Monique Medeiros deixou a prisão na tarde desta quinta-feira (4), depois que a Justiça do Rio de Janeiro concedeu perdão judicial durante o julgamento pela morte de seu filho, Henry Borel. A juíza Elizabeth Machado Louro anunciou a decisão na madrugada do mesmo dia, encerrando um júri que se estendeu por dez dias. Em seguida, a magistrada autorizou a saída de Monique do Instituto Penal Talavera Bruce, em Bangu, na Zona Oeste do Rio.
Jurados desclassificaram acusação de homicídio
Durante o julgamento, os integrantes do Conselho de Sentença do 2º Tribunal do Júri afastaram a acusação de homicídio doloso, quando há intenção de matar, e enquadraram o caso como homicídio culposo, modalidade em que não existe essa intenção. Com isso, a juíza aplicou o perdão judicial e extinguiu a punição referente a esse crime.
Além disso, os jurados reconheceram a responsabilidade de Monique por omissão em relação às torturas sofridas por Henry. Dessa forma, a magistrada fixou pena de um ano e quatro meses de detenção em regime aberto. No entanto, como Monique já havia cumprido esse período, a juíza determinou sua soltura.
Tribunal condenou Dr. Jairinho a mais de 43 anos de prisão
Enquanto Monique recebeu o benefício previsto no Código Penal, o Tribunal do Júri condenou o ex-vereador Jairo Souza Santos Júnior, conhecido como Dr. Jairinho, a 43 anos, nove meses e 20 dias de prisão. Os jurados o responsabilizaram pelos crimes de homicídio qualificado, tortura e coação.

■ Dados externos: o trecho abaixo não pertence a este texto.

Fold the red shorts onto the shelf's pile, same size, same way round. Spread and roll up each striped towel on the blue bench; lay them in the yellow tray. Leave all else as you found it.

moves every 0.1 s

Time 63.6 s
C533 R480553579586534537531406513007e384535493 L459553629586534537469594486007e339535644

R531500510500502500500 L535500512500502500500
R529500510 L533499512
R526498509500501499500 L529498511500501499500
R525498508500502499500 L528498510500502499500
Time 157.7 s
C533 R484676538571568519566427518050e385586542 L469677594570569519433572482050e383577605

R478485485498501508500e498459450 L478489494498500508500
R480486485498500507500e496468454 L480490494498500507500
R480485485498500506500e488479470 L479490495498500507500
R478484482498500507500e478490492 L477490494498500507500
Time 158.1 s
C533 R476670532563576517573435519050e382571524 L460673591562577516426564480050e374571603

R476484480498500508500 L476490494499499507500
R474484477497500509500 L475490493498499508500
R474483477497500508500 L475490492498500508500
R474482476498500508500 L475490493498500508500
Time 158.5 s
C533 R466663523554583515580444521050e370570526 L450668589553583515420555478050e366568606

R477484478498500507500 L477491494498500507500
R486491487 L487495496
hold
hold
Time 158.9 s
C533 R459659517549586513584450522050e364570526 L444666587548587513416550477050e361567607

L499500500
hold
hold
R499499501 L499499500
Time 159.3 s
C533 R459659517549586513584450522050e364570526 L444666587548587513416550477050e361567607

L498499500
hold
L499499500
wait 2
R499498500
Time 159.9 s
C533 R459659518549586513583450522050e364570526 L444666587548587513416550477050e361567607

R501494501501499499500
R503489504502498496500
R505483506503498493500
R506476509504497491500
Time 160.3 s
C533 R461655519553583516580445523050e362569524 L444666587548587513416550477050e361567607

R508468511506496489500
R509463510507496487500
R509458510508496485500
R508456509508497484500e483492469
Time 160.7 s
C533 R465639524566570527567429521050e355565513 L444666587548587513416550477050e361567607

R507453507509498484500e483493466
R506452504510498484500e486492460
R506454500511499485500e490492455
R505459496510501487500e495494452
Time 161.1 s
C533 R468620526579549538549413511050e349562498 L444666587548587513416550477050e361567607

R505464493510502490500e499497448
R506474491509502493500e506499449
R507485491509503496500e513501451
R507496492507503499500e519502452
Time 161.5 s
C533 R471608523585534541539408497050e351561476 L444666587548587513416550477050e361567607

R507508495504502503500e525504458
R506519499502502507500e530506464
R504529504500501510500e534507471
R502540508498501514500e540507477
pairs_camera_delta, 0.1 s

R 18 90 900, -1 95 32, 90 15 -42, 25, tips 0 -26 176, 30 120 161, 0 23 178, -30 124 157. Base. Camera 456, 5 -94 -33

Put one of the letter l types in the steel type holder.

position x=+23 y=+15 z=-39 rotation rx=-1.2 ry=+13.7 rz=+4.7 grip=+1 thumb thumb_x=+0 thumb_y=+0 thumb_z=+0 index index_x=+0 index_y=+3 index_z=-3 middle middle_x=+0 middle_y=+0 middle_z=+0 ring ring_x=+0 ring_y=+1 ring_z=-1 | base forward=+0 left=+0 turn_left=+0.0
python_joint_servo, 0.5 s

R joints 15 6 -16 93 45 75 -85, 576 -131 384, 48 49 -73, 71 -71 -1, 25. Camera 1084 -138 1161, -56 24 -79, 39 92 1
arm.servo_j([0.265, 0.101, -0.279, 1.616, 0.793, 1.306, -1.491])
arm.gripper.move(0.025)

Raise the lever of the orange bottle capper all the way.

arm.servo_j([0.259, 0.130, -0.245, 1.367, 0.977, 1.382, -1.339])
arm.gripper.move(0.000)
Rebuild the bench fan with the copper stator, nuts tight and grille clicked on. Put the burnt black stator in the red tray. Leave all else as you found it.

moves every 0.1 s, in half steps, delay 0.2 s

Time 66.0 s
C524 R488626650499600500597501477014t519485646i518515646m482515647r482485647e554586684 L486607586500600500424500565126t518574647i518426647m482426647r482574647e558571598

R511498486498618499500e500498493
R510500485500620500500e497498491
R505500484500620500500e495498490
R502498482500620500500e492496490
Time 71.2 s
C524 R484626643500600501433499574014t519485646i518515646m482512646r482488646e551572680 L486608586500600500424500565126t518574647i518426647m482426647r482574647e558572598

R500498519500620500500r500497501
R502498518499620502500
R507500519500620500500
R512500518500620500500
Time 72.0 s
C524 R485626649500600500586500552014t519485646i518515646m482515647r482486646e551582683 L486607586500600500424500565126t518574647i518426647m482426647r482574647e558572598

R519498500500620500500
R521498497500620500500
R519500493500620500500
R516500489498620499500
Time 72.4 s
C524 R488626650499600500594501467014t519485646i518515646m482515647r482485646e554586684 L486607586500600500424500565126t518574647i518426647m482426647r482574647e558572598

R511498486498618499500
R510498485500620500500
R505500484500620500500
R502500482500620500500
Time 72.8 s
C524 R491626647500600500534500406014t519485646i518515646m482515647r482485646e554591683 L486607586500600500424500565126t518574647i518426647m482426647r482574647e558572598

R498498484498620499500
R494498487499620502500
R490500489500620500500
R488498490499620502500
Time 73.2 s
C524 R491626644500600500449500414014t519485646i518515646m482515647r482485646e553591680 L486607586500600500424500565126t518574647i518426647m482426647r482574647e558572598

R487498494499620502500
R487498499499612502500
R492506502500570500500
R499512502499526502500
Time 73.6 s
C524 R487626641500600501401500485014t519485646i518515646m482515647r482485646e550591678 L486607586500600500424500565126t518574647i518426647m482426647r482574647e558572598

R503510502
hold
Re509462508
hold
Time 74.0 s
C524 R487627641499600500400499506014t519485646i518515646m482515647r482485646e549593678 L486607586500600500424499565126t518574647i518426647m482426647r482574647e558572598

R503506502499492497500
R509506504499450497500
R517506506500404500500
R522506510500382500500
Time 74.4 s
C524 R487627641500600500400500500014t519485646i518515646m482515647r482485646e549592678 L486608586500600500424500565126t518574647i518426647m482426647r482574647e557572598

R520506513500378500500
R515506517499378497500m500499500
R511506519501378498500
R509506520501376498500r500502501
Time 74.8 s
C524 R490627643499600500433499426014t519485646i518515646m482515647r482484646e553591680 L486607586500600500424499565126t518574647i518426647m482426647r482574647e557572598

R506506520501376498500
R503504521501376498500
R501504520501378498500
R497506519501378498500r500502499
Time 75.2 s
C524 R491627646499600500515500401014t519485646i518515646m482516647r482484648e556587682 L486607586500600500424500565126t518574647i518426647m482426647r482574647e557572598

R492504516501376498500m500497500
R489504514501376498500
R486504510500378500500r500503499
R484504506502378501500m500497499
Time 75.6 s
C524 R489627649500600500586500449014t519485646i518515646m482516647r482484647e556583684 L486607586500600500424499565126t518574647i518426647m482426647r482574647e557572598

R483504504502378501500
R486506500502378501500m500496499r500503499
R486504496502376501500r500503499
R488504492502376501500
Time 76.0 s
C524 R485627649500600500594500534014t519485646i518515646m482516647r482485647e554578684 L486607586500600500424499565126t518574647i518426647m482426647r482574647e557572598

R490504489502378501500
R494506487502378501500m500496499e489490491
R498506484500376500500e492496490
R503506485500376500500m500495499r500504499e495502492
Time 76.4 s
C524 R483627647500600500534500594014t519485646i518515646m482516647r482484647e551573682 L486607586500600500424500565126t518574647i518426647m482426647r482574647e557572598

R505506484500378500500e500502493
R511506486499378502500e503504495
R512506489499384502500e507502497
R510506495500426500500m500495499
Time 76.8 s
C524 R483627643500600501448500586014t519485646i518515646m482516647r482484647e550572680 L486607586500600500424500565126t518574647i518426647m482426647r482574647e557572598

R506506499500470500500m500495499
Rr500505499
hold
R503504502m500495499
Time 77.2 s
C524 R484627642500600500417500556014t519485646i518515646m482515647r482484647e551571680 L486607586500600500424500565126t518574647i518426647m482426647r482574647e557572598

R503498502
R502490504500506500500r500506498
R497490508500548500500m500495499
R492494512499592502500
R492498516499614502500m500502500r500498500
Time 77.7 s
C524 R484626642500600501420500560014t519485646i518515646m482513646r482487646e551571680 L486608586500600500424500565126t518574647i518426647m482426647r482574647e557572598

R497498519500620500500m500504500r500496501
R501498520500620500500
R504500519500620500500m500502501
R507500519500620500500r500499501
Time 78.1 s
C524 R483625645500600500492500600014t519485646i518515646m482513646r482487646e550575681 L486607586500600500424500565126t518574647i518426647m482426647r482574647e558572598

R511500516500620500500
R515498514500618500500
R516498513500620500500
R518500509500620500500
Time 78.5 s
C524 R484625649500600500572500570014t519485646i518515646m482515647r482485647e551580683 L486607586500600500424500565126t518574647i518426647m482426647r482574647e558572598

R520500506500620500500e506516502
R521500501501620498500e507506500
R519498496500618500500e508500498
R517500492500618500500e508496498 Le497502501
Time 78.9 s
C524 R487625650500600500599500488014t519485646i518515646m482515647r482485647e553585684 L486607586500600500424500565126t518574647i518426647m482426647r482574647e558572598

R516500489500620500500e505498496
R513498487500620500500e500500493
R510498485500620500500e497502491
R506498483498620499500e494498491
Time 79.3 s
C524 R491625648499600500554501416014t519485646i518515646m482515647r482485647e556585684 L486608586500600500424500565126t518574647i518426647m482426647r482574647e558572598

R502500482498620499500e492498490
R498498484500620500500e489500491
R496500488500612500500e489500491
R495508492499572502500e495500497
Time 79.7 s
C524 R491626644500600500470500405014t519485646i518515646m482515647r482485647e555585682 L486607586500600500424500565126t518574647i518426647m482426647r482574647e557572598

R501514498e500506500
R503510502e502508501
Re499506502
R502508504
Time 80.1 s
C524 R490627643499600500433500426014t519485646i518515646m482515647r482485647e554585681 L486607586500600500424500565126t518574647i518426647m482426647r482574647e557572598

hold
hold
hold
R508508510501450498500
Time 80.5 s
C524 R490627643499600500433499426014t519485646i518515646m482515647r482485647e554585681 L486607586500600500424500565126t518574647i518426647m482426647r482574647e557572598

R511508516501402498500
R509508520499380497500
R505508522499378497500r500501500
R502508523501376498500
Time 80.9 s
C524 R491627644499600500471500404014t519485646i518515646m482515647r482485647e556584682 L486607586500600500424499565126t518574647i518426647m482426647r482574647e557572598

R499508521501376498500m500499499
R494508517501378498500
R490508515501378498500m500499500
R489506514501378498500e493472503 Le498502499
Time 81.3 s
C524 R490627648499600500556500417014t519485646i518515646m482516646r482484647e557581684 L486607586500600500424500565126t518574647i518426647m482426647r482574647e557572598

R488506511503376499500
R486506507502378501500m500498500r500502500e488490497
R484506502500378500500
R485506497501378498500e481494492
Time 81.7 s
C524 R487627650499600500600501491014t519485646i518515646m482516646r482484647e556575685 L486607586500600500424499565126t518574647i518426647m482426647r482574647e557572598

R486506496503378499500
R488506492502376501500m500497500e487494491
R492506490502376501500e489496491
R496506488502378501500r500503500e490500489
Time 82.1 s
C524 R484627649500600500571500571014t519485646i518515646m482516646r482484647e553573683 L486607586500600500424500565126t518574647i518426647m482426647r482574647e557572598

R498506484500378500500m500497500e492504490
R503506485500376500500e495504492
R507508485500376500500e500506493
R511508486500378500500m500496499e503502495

Ao longo dos dez dias de julgamento, o Tribunal de Justiça do Rio de Janeiro ouviu testemunhas, analisou provas e acompanhou as manifestações da acusação e da defesa. Por fim, os jurados concluíram que Jairinho teve responsabilidade direta pela morte de Henry Borel, que tinha 4 anos quando o crime ocorreu.
Juíza levou em conta consequências enfrentadas por Monique
Ao fundamentar a sentença, Elizabeth Machado Louro destacou que Monique enfrentou consequências pessoais e sociais significativas desde o início do caso. Entre os fatores avaliados, a magistrada citou a morte do filho, o período em que ela permaneceu presa e a repercussão nacional do processo.
Além disso, a juíza considerou que Monique sofreu intensa exposição pública e enfrentou reações sociais que, em sua avaliação, ultrapassaram os efeitos esperados de uma condenação criminal.
Apesar da concessão do perdão judicial, a decisão não eliminou a responsabilização penal de Monique. Por outro lado, o Ministério Público e a defesa de Dr. Jairinho já informaram que pretendem recorrer da sentença.
Pai de Henry critica decisão da Justiça
Após o anúncio da sentença, Leniel Borel, pai de Henry, criticou a decisão e afirmou que o perdão judicial representou uma “terceira morte” do filho.
Enquanto isso, as partes envolvidas ainda podem apresentar recursos às instâncias superiores, já que a sentença não encerra definitivamente o processo.